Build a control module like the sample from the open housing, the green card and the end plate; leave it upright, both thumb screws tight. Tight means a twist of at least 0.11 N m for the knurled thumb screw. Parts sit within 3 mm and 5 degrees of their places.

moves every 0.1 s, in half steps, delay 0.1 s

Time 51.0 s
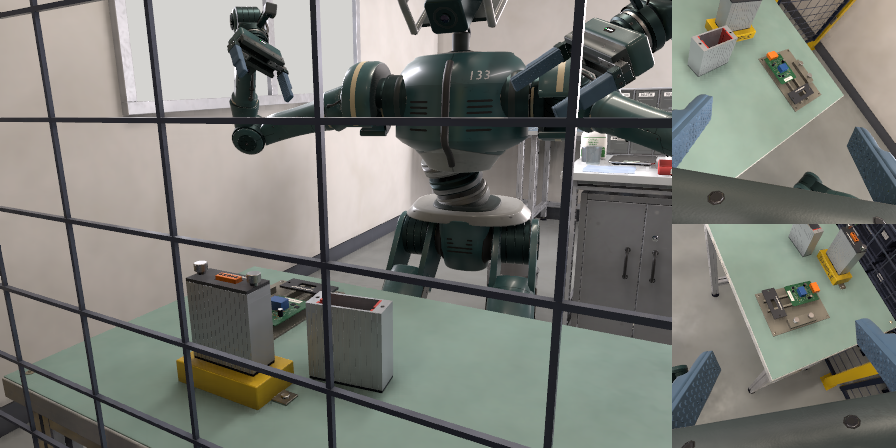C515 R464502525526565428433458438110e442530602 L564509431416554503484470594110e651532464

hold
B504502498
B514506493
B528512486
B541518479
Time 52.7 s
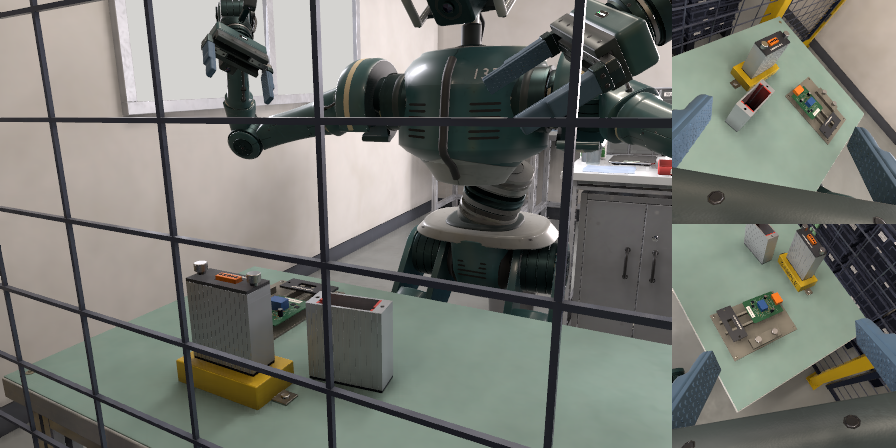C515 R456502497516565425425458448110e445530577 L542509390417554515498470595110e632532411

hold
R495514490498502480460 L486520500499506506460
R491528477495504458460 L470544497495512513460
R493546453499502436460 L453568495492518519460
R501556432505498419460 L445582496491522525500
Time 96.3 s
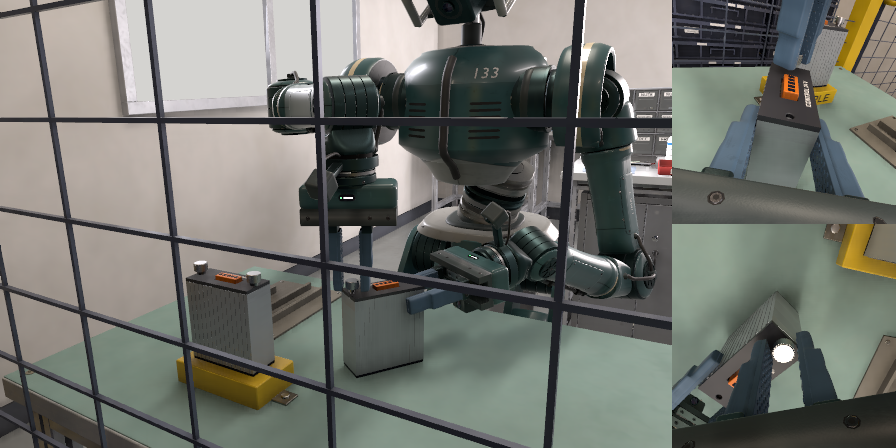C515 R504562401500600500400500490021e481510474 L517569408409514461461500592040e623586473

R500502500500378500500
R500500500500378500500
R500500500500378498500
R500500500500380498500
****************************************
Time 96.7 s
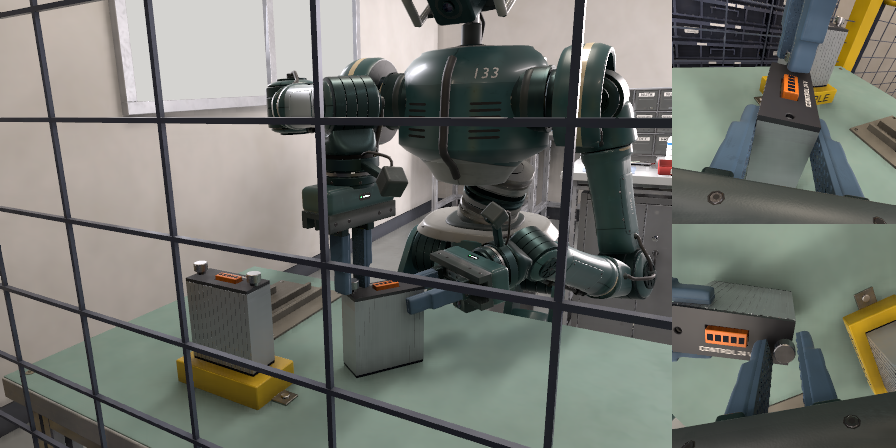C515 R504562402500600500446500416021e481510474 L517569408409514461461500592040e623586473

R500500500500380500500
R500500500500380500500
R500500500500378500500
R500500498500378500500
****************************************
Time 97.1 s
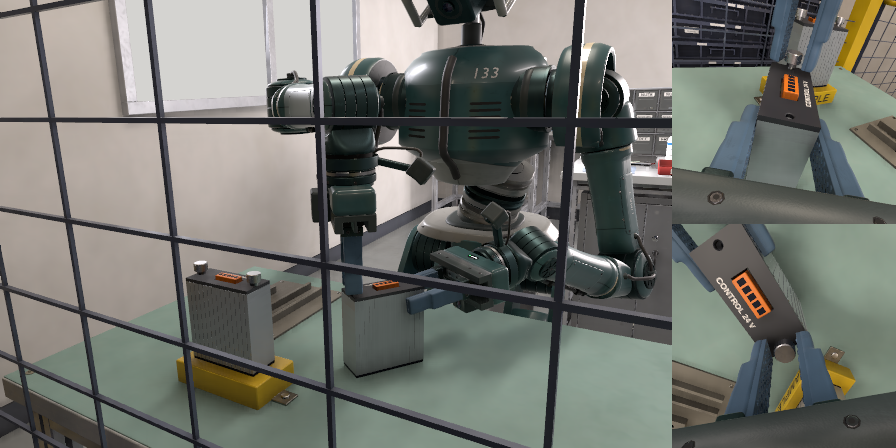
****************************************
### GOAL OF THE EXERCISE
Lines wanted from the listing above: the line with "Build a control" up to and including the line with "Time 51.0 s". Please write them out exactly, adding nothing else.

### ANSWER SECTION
Build a control module like the sample from the open housing, the green card and the end plate; leave it upright, both thumb screws tight. Tight means a twist of at least 0.11 N m for the knurled thumb screw. Parts sit within 3 mm and 5 degrees of their places.

moves every 0.1 s, in half steps, delay 0.1 s

Time 51.0 s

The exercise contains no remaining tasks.